SCUOLA. Il suggerimento di Arendt (1906-1975)
In un mondo narcisista e algoritmico, in cui il sapere è
l’insieme delle nozioni, la conoscenza nasce dalle ferite. Il compito della
scuola
Nora Terzoli Pubblicato 21 Maggio 2025
La crisi della complessità, di cui si parla da tempo,
interessa tutte le istituzioni, scuola compresa. Numerose sono le sfide che
porta con sé: cambiamenti sempre più rapidi, fragilità delle nuove generazioni,
ma anche del mondo adulto, difficoltà a costruire un rapporto significativo tra
le generazioni, affermazione e ruolo dell’intelligenza artificiale (AI).

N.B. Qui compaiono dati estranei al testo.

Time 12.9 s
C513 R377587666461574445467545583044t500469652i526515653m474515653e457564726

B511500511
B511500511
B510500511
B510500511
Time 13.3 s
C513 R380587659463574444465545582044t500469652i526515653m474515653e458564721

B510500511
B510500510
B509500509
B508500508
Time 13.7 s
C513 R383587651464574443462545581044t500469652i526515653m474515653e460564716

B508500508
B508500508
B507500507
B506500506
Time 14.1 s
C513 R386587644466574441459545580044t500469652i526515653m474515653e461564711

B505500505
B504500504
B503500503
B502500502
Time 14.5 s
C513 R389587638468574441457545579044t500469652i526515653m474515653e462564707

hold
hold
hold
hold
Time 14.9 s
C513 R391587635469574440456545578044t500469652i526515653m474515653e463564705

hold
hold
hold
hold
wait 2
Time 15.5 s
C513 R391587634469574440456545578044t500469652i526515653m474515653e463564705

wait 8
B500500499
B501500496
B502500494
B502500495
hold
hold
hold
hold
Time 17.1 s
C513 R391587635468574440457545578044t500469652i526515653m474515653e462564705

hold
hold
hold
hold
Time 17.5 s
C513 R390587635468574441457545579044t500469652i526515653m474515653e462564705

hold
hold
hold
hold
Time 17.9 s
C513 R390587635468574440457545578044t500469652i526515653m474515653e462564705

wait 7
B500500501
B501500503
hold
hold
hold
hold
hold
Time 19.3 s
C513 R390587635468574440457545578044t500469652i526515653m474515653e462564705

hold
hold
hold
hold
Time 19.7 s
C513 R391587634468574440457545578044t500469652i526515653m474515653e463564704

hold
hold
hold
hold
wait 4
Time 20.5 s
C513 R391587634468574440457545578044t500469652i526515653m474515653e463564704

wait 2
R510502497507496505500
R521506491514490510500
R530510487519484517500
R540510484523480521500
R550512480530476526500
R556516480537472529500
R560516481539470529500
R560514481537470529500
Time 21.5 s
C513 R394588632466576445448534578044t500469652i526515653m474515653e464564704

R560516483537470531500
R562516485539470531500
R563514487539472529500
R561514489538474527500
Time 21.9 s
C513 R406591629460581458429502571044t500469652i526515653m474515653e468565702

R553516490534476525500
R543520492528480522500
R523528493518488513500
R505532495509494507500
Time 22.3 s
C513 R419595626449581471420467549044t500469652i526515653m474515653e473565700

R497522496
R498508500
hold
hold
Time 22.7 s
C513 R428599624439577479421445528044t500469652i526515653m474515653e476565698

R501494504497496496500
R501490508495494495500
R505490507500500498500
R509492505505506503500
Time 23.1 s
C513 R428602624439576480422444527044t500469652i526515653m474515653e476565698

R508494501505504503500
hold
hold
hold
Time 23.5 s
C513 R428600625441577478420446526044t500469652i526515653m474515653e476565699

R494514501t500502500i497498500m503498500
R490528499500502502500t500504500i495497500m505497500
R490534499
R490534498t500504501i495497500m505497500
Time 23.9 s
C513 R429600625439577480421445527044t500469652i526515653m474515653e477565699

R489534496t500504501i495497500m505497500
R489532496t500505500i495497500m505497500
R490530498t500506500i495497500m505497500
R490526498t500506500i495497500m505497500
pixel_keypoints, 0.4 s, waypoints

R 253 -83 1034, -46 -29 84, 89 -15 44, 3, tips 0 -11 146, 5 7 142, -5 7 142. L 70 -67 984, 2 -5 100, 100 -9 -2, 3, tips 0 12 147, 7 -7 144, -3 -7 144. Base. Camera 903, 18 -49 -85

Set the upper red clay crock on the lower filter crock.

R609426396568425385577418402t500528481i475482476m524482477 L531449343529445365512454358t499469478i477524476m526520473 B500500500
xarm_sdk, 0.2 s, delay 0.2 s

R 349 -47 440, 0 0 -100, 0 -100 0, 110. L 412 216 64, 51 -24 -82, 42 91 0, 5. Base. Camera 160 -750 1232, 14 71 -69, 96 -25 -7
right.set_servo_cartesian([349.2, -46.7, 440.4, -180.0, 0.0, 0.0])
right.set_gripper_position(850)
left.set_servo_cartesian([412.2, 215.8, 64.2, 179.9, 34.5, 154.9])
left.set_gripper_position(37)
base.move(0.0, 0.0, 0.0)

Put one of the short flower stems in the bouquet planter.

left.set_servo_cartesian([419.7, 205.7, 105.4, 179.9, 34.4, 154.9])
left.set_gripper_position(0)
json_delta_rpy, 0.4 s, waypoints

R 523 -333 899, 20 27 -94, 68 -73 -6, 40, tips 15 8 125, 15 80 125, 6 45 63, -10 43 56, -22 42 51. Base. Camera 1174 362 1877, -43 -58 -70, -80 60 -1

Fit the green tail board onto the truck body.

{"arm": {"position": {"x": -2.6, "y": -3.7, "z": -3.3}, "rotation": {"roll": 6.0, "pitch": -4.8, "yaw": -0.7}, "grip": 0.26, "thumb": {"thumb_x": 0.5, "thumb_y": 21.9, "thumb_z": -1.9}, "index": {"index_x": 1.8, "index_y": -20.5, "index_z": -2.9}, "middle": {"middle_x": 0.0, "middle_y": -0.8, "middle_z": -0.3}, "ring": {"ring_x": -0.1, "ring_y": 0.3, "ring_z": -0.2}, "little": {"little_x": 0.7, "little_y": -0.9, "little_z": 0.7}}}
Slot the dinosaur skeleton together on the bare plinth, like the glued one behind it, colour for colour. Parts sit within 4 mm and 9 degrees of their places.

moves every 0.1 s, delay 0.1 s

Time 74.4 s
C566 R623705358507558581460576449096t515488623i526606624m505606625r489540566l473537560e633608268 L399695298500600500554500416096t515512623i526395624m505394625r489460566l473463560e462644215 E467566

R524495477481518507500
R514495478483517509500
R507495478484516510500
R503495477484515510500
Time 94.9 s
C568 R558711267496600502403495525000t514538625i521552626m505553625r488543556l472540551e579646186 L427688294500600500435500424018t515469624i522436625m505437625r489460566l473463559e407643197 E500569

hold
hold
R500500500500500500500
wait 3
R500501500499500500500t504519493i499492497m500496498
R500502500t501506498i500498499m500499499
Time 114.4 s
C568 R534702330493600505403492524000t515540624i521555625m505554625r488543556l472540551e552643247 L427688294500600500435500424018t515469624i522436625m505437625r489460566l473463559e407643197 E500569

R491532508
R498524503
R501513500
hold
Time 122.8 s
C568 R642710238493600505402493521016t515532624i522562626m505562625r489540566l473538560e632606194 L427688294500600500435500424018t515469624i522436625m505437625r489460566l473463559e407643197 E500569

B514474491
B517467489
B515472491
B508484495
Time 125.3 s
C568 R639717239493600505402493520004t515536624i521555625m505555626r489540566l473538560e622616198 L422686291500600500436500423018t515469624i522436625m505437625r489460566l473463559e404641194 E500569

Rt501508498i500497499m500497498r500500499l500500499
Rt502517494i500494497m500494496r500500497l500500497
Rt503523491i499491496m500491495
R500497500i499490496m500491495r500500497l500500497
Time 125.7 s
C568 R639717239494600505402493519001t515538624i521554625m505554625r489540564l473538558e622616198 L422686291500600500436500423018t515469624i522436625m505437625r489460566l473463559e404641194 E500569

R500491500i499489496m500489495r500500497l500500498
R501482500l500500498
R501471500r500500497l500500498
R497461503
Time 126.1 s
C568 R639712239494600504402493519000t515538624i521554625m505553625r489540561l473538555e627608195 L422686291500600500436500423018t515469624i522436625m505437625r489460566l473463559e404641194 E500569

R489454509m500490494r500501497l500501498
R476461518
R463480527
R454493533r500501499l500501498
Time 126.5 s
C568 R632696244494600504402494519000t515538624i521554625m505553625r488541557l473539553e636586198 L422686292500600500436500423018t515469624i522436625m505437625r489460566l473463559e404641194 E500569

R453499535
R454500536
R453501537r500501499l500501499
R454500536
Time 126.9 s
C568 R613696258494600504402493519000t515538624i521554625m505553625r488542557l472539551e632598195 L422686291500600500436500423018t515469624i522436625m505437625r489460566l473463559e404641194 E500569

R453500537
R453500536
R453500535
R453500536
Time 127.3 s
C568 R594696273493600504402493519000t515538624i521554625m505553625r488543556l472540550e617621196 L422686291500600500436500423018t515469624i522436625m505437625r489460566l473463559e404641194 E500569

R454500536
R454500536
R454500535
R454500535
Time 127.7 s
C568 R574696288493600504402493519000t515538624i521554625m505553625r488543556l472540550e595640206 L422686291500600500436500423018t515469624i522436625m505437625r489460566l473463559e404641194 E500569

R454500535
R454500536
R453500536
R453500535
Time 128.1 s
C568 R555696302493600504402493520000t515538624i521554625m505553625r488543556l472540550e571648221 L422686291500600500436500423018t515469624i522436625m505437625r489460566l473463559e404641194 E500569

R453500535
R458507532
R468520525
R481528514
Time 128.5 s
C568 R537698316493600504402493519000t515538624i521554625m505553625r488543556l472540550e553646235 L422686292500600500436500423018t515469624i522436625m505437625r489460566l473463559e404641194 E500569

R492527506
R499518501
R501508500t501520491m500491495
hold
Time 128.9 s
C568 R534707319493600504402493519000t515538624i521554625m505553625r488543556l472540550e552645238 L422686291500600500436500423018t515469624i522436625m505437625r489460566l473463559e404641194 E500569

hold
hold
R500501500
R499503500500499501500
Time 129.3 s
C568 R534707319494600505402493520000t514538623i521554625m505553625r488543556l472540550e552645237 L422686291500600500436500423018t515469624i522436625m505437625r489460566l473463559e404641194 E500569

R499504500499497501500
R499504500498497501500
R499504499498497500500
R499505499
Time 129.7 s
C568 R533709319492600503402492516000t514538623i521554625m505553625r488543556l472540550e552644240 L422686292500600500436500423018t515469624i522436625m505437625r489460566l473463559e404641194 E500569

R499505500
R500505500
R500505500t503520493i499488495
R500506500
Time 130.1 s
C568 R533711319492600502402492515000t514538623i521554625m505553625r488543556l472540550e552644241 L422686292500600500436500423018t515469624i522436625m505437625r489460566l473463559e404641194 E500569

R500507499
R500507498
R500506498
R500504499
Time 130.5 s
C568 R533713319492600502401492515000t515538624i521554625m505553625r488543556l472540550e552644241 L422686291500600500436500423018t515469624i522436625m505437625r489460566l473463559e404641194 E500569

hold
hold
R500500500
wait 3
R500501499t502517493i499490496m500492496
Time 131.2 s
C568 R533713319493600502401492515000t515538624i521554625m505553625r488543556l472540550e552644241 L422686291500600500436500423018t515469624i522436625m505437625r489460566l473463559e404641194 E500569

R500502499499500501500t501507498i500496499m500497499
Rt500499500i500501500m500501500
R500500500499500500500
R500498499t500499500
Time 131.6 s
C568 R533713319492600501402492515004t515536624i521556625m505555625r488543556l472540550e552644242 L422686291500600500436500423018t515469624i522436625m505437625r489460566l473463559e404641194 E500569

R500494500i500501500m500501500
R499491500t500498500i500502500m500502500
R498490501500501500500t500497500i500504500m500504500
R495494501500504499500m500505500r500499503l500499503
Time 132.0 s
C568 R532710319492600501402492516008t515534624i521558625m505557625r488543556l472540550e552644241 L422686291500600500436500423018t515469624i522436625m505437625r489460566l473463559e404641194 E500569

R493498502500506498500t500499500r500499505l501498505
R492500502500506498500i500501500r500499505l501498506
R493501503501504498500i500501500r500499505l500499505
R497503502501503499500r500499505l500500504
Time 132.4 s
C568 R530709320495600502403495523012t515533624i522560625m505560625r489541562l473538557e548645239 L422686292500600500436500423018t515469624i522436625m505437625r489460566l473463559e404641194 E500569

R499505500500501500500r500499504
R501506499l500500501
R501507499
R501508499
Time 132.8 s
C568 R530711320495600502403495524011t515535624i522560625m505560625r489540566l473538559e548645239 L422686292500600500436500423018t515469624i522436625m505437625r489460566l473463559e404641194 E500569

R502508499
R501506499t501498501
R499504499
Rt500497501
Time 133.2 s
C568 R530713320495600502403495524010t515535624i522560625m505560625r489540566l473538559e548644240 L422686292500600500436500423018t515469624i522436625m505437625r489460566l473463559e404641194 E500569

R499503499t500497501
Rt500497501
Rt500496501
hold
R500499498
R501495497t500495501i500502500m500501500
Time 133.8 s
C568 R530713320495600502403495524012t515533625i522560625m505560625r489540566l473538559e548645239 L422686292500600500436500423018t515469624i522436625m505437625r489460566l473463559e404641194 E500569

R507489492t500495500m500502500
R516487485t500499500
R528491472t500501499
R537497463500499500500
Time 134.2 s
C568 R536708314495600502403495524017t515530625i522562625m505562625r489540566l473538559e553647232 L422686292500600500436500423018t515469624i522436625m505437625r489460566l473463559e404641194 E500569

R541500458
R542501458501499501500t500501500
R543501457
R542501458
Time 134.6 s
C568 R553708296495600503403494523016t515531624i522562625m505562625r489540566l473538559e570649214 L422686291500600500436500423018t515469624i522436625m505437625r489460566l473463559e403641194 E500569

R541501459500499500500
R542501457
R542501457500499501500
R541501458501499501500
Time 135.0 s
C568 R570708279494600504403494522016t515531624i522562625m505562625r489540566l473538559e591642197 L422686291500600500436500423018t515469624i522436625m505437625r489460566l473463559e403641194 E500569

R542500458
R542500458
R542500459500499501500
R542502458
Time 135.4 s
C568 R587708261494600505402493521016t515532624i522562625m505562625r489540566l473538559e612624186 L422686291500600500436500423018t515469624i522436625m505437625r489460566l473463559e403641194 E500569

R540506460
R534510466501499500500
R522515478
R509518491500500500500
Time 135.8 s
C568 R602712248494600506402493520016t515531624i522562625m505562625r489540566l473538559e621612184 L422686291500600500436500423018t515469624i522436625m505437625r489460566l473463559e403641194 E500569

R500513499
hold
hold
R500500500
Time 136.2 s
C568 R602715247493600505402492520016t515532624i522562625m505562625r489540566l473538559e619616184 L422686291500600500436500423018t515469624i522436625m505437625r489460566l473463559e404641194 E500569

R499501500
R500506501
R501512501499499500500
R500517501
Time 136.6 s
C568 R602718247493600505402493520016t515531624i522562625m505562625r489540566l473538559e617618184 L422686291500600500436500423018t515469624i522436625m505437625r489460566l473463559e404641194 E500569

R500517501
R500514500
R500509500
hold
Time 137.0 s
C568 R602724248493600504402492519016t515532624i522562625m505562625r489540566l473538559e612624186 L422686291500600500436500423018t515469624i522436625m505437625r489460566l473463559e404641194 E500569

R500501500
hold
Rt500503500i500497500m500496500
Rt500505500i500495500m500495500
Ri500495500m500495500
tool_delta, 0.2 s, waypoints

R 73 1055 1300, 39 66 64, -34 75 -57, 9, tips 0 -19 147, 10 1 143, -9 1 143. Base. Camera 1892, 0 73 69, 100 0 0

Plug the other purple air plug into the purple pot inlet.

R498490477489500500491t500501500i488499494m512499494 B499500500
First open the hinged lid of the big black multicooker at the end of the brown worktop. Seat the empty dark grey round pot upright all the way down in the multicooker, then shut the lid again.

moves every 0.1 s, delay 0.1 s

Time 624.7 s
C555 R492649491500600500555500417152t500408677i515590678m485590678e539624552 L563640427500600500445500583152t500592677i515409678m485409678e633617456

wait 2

La scuola, pur all’interno dell’attuale complessità e con le
sue criticità, resta comunque nella società, fosse solo per la sua finalità
istituzionale, un luogo di presidio dell’umanità. Quali azioni e quali
attenzioni possono fare da bussola, per assolvere questo compito?
Direi innanzitutto la cura per la crescita della persona e
quindi per l’avventura della conoscenza, espressione del dinamismo di un io
che, interpellato dalla presenza della realtà, esce da sé, dai confini del suo
solitario narcisismo, per andare incontro al dato della realtà che sospinge
sempre oltre, in quella passione inquieta espressione propria della natura
umana.
Quali le condizioni, le caratteristiche di questo dinamismo?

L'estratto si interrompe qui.